Впрочем, до женитьбы не дошло ни в этом году, ни в 1915-м, когда молодая пара познакомилась ближе, – потому что хирурга перевели в крепость Перемышль. Оттуда он должен был ехать во Львов, где жила девица Марика, которую родители прочили ему в жены на почве общих деловых интересов. Но из-за наступления Брусилова и маневров южного крыла русской армии Перемышль был окружен, и вскоре хирург отправился не во Львов к невесте, а в русский плен, ибо крепость пала. Так вот: сестра милосердия запомнилась ему лучше невесты потому, что была не только хороша собой, но и пела романс «Усни, мой друг, на ложе из цветов» гораздо лучше Марики, у которой был полип голосовых связок и по этой причине – хроническая хрипота.

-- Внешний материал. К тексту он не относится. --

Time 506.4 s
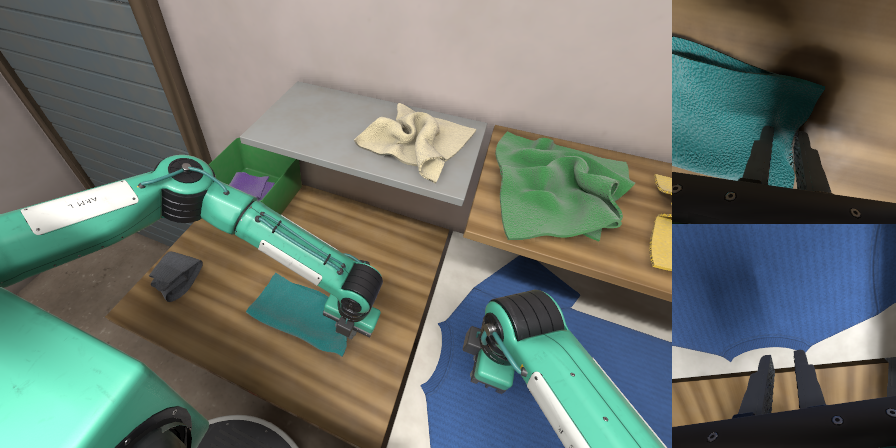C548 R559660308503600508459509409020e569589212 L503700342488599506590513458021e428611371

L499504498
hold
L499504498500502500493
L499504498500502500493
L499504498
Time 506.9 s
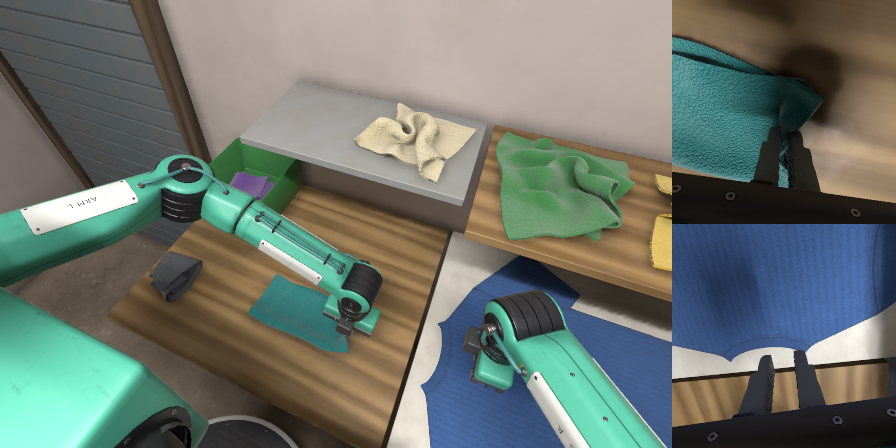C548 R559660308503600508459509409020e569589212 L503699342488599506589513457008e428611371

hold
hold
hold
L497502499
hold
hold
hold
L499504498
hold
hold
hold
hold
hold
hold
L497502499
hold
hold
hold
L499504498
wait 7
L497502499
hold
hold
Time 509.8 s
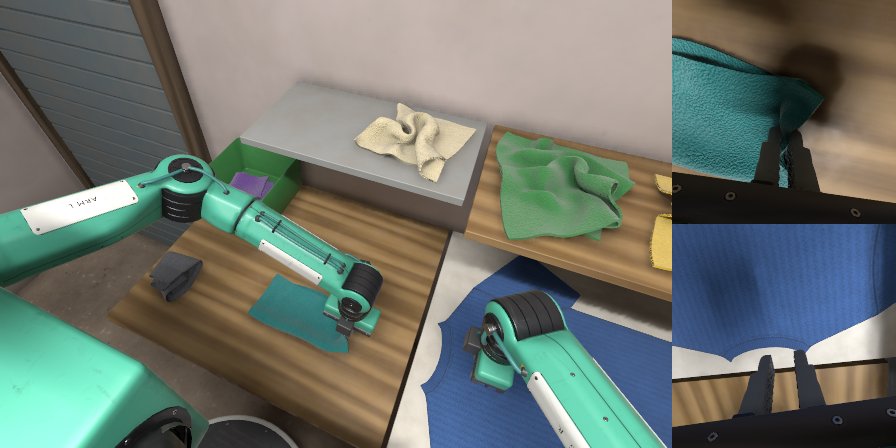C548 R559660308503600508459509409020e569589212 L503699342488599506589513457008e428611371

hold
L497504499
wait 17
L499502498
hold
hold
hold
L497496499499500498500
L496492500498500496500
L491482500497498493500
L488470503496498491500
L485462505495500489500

Правда, полип ей собирались удалить в 1914 году, но отоларинголог, который должен был его удалять, проигрался вчистую в львовском казино и, не будучи в состоянии уплатить долг чести (он был офицер), вместо того чтобы пустить себе пулю в лоб, украл полковую кассу и сбежал в Италию; это происшествие возбудило в Марике глубокую неприязнь к отоларингологам; так и не решившись на операцию, она стала невестой, в качестве невесты должна была петь «Усни, мой друг, на ложе из цветов», и ее пение, вернее, воспоминание о ее хриплом и сиплом голосе, столь не похожем на чистый тембр пражской сестры милосердия, стало причиной того, что эта последняя взяла верх над образом Марики в памяти военнопленного доктора Коуски. Так что, вернувшись в 1919 году в Прагу, он и не думал искать невесту, но сразу поехал в тот дом, где барышней на выданье жила сестра милосердия.

Впрочем, у той было целых четыре кавалера, и все они добивались ее руки, тогда как с Коуской ее не связывало ничего, кроме открыток, которые он посылал ей из плена, и сами по себе эти открытки, изуродованные штемпелями военной цензуры, не возбудили бы в ней особенно прочных чувств. Но ее первым серьезным поклонником был некий Гамурас, летчик, который не летал, поскольку у него выпадала грыжа, стоило ему нажать на педаль управления, а все потому, что в тогдашних самолетах эта педаль перемещалась с трудом, ведь дело было на самой заре авиации; так вот, Гамураса однажды уже оперировали, но неудачно, и грыжа выпала снова, потому что врач-оператор что-то напутал, накладывая швы; а сестра милосердия стыдилась выйти за летчика, который, вместо того чтобы летать, торчит в больничной приемной либо по газетным объявлениям пытается раздобыть настоящий, довоенный грыжевой бандаж в надежде снова вернуться в строй; но из-за войны о приличном бандаже нечего было и думать.